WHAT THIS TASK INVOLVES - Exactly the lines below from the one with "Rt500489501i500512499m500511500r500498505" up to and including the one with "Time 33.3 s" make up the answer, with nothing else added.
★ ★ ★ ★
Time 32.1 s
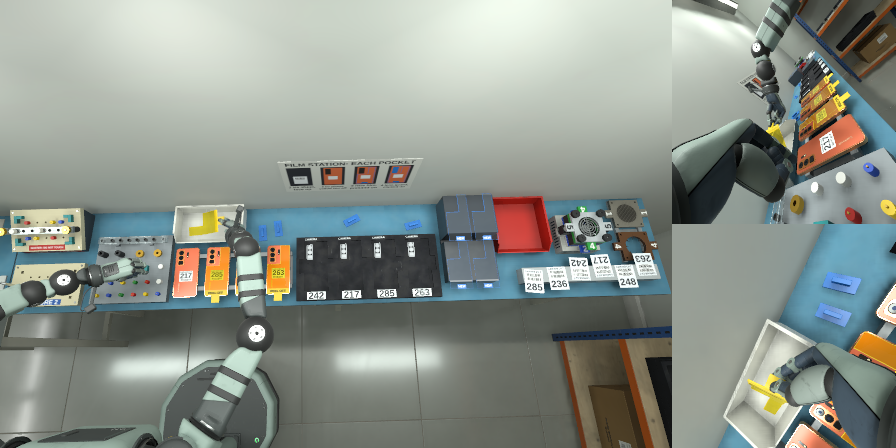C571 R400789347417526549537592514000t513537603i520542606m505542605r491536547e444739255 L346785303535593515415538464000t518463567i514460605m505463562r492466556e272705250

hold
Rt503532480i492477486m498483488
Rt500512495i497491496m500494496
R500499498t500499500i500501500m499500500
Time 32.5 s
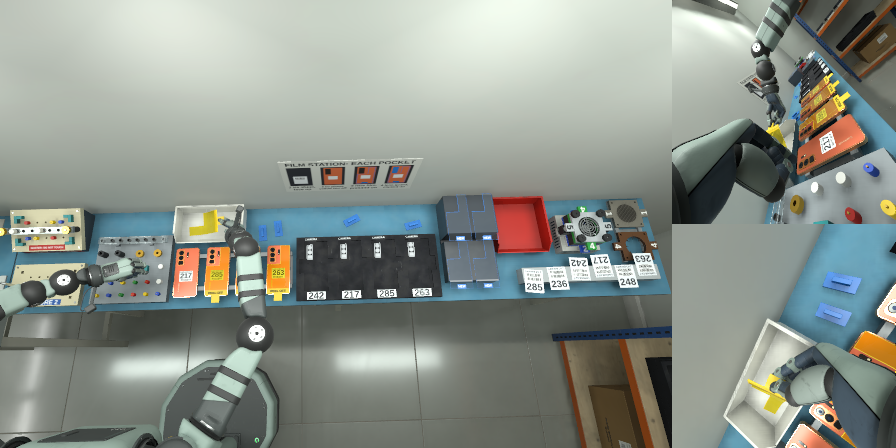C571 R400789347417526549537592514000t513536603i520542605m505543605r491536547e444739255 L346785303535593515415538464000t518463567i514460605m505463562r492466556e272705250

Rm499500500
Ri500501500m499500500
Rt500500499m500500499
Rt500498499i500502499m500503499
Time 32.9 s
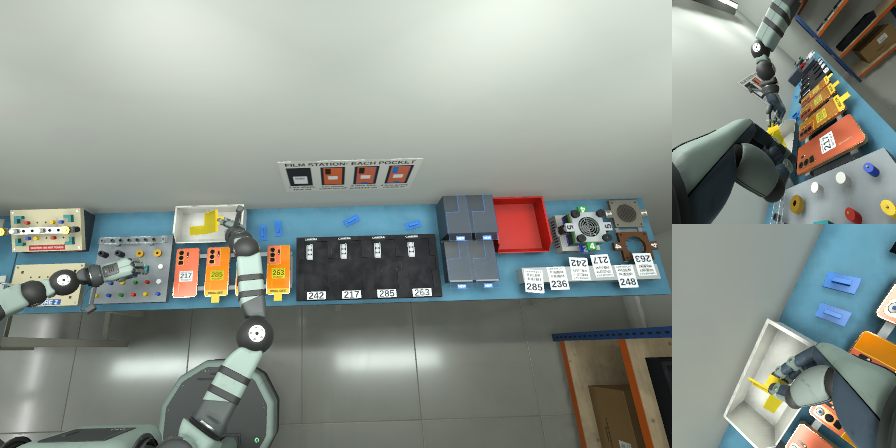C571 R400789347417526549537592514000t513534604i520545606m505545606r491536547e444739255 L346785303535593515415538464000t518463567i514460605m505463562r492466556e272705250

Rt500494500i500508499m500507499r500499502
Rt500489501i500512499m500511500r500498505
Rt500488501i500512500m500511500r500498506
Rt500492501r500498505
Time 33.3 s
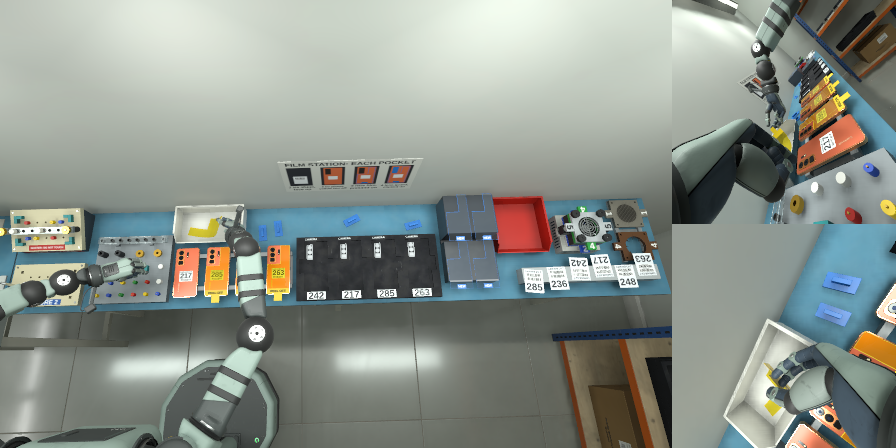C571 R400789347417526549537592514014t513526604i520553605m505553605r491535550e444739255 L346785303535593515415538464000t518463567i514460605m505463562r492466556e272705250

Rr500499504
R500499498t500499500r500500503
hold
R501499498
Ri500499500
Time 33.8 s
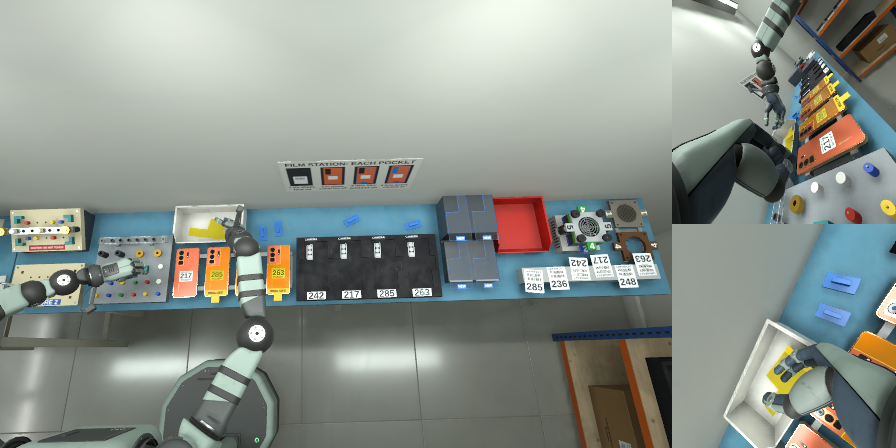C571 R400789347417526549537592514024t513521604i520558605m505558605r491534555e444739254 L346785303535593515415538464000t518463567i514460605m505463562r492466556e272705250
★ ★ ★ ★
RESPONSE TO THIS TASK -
Rt500489501i500512499m500511500r500498505
Rt500488501i500512500m500511500r500498506
Rt500492501r500498505
Time 33.3 s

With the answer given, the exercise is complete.